En Macy’s veo un surtido de camisetas de colores junto con varios pantalones anchos de algodón con cordones y rayas azules y blancas. Compro un pantalón y un par de camisetas a juego. Luego me llevo mi pequeña bolsa a un Starbucks y pido un café con crema y un muffin de arándanos. Ropa cómoda y comida reconfortante.
Me siento junto a la ventana y observo el mundo pasar. Una vez más echo de menos mi cámara. Para mí ha sido como un refugio desde que Ashley me la regaló por Navidad durante mi segundo año de universidad. Me gusta captar los rostros fugitivos. Todos ellos constituyen un misterio. Los observo e intento adivinar sus secretos, pero es imposible. No tengo la menor idea. Es posible que esa mujer tenga un amante o que ese hombre pegue a su esposa o que esa pulcra adolescente haya robado un conjunto de ropa interior de encaje. No tengo forma de saberlo, y ese interrogante hueco y vacío me levanta el ánimo. Si yo no puedo descubrir sus secretos con solo mirarlos, ellos tampoco pueden descubrir los míos. Yo también soy un misterio para ellos. Y espero que también para Damien Stark.

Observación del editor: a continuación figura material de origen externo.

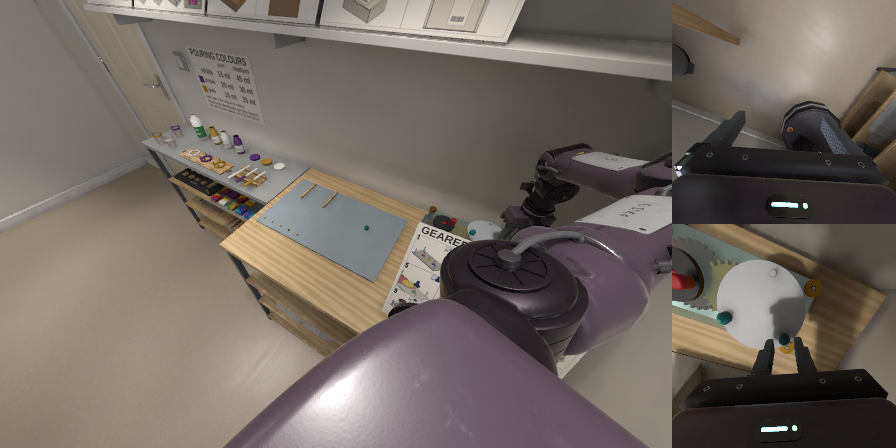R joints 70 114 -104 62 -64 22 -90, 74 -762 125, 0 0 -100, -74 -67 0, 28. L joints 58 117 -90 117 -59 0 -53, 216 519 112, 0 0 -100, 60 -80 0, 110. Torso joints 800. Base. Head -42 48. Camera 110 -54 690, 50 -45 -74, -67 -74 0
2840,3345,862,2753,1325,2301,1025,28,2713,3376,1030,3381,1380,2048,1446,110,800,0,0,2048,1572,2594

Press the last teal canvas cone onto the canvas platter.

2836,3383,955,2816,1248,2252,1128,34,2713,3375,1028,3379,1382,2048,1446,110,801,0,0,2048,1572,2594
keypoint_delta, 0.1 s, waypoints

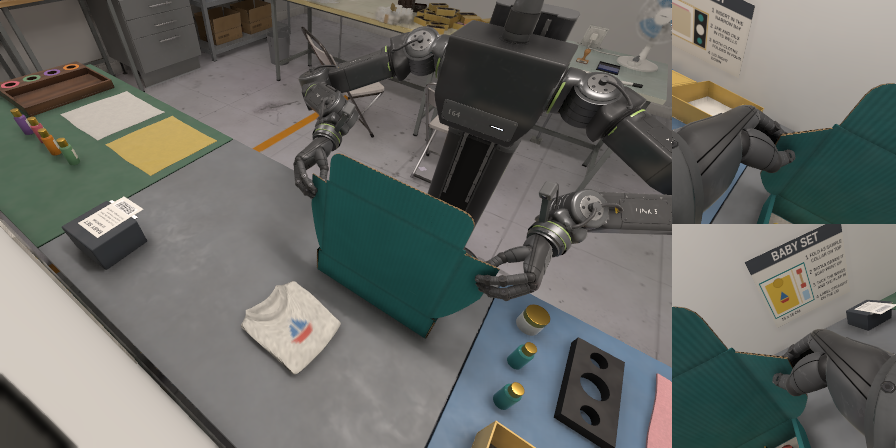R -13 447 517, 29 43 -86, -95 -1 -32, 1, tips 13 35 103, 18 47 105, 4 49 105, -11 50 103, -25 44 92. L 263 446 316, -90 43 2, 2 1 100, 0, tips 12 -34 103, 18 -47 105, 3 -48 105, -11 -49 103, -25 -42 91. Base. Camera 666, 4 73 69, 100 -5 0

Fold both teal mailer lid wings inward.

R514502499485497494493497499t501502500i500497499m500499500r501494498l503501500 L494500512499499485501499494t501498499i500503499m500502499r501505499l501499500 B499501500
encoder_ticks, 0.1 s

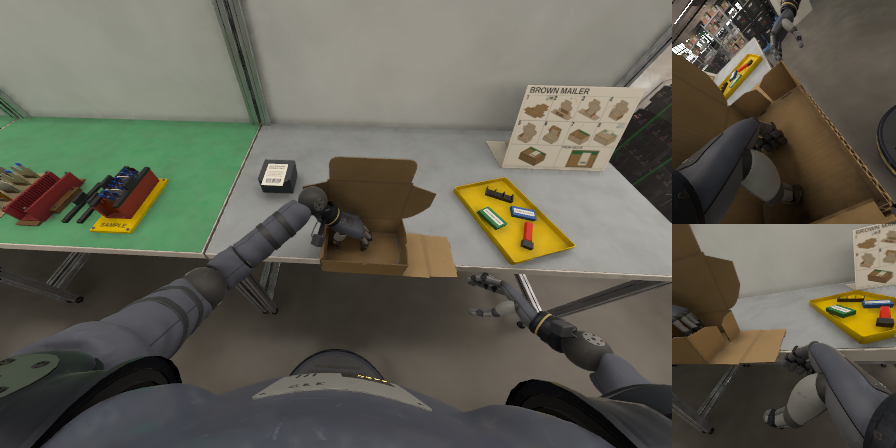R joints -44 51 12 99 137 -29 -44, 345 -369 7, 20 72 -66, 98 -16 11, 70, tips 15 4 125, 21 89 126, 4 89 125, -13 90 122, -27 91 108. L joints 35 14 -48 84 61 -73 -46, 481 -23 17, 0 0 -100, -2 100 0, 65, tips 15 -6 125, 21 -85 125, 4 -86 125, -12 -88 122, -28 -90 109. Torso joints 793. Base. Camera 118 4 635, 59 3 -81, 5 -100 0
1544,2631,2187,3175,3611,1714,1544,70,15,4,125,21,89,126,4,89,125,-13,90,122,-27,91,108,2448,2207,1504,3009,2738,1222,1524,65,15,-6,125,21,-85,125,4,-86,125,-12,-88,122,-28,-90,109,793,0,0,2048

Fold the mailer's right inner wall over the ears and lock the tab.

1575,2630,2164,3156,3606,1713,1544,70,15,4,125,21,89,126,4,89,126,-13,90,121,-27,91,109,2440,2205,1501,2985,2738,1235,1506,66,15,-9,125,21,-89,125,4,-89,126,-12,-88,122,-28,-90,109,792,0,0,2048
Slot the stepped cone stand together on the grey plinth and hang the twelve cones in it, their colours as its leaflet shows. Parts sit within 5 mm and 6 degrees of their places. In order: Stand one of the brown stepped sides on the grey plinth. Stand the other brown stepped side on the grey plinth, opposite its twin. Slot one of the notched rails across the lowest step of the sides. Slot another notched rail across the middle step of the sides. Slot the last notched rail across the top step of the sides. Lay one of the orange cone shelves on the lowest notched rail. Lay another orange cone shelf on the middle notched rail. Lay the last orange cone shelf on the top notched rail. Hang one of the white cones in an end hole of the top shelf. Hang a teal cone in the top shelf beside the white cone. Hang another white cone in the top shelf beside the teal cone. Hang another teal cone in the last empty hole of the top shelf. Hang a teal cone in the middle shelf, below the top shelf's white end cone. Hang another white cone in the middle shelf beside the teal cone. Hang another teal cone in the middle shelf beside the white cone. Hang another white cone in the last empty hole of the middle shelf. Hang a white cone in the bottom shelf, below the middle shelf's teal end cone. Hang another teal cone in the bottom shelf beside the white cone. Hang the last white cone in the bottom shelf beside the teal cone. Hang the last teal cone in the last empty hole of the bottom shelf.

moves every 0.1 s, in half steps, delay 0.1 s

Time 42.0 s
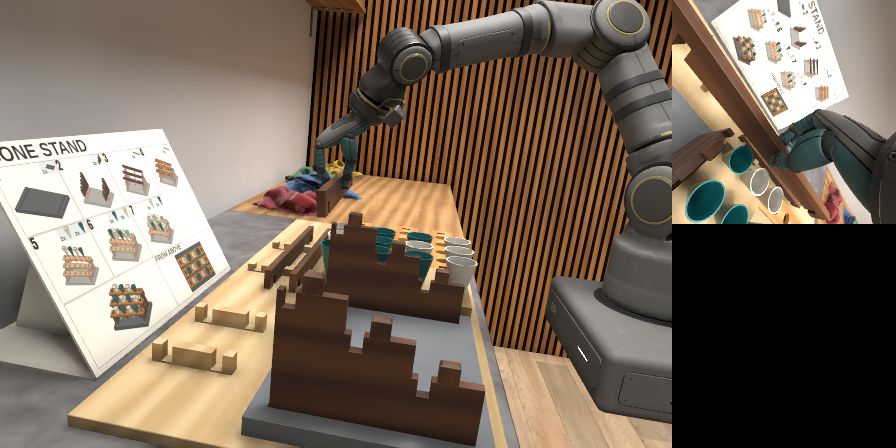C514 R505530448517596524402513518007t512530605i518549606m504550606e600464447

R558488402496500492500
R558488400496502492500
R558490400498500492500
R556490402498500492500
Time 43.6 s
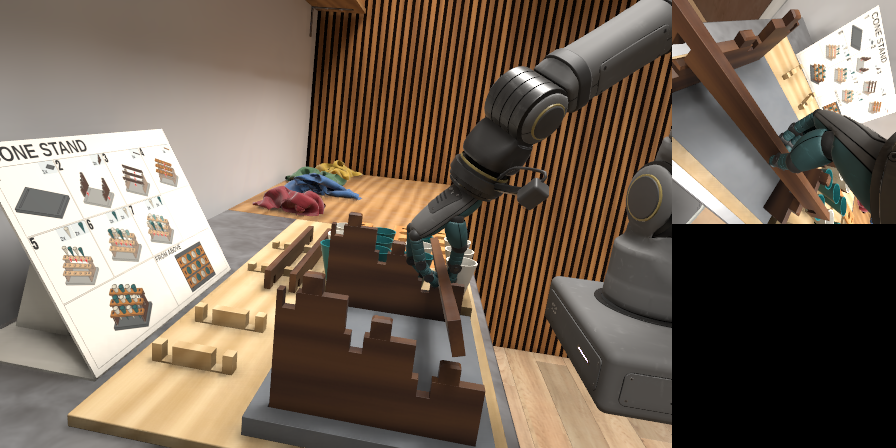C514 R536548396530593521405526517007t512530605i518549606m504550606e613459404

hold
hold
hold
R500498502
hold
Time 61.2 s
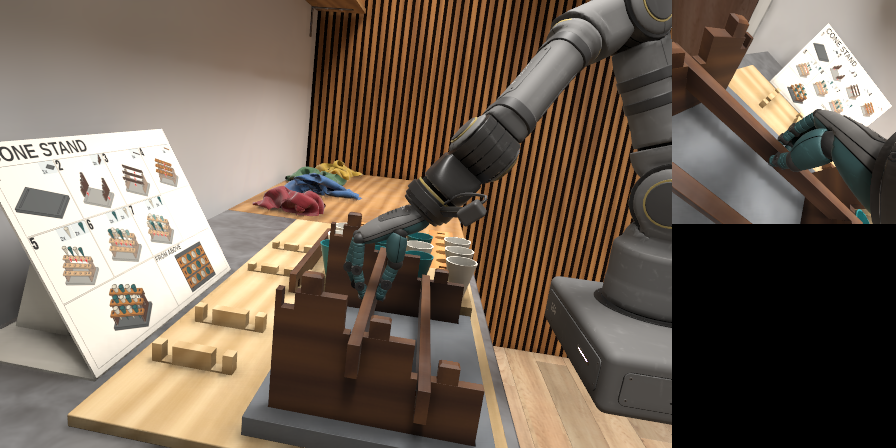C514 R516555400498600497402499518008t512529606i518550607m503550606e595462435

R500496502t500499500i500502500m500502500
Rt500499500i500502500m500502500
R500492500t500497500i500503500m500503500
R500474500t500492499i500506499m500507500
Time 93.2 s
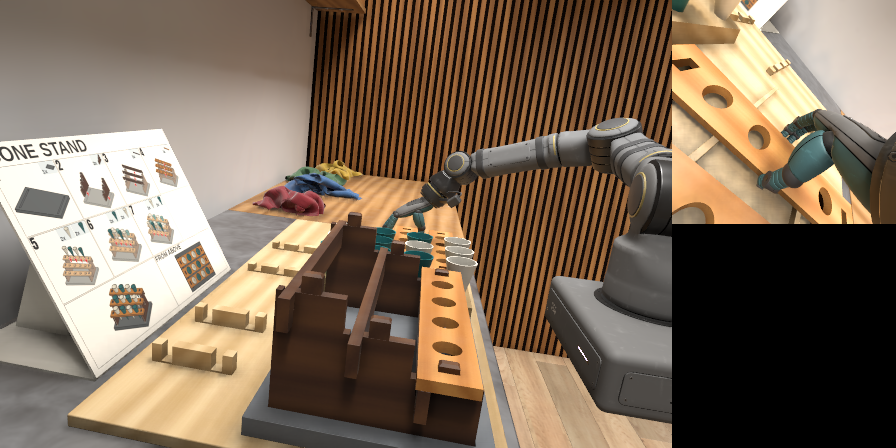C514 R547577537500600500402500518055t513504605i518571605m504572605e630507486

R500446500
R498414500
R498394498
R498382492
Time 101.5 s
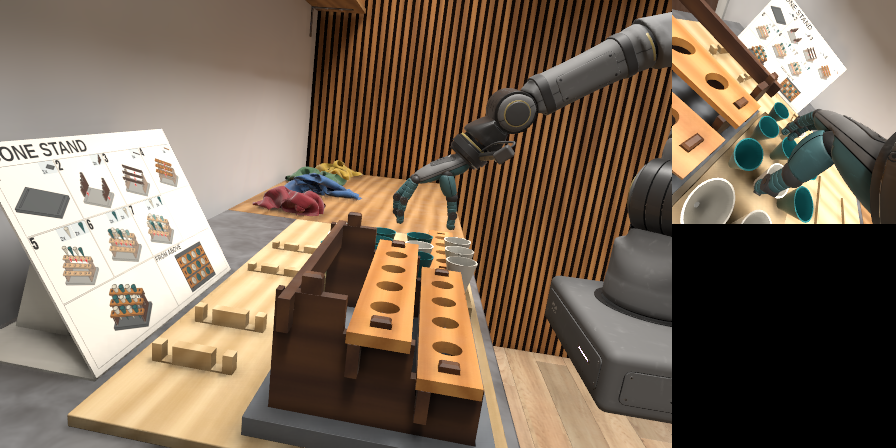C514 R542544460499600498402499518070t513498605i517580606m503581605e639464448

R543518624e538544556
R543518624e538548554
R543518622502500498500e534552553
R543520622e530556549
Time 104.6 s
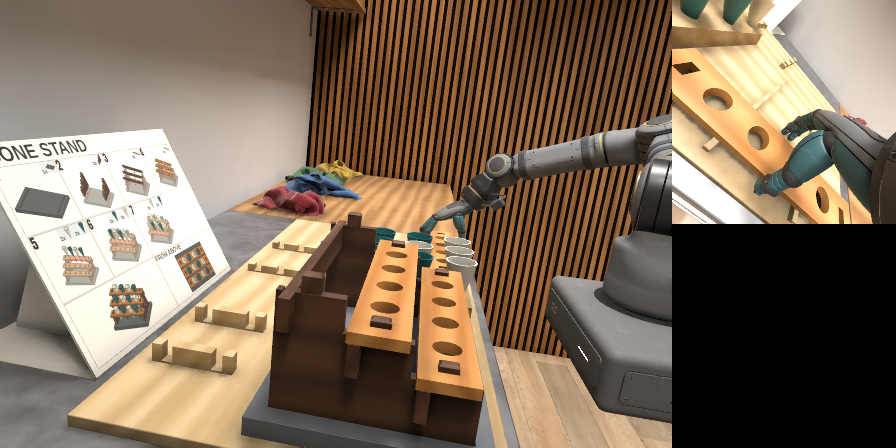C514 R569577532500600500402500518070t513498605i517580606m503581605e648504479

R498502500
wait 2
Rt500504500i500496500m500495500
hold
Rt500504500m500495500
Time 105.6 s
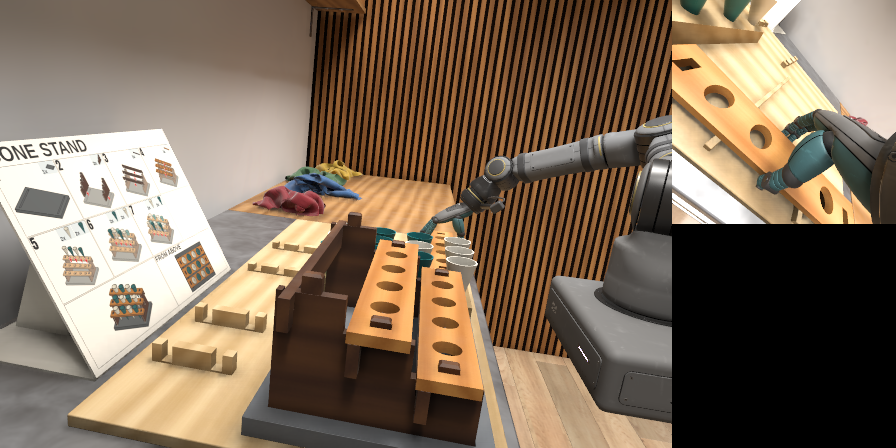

No me siento orgullosa de cómo he huido de su apartamento. Sé que le debo una disculpa, pero eso tendrá que esperar. Antes debo encontrar una explicación plausible. Es posible que Stark no pueda descifrar mis secretos, pero estoy segura de que descubrirá mis mentiras.
Acabo el muffin, me levanto dispuesta a llevarme el resto del café y en ese momento comprendo el verdadero significado de mis pensamientos: tengo intención de ver otra vez a Damien Stark.
La idea me produce un cosquilleo donde se mezcla cierta ansiedad. Y también un poco de miedo. ¿Querrá verme siquiera? Y lo más importante: ¿aceptará que lo que hay entre nosotros ha llegado a su brusco y definitivo final?
Claro que lo aceptará. ¿Acaso no fue él quien dijo que era mi decisión? ¿Quién si no puso en mi mano ese poder?
Pero lo he echado a perder, me he olvidado de lo profunda que es mi debilidad. No es prudente creerse más fuerte de lo que uno es en realidad.
Mis pensamientos me acompañan por el centro comercial hasta las escaleras mecánicas. Bajo al aparcamiento y subo a mi coche. Estoy mejor aunque no me sienta completa. De todas maneras me parece bien haber tomado una decisión con respecto a Stark. Lo volveré a ver y me disculparé. Pero aún no. Dentro de unos días. Puede que en una semana. Necesito tiempo para centrarme. Tiempo para fortalecerme.
Porque para mí Damien Stark es como el crack. Tentador y muy, muy adictivo.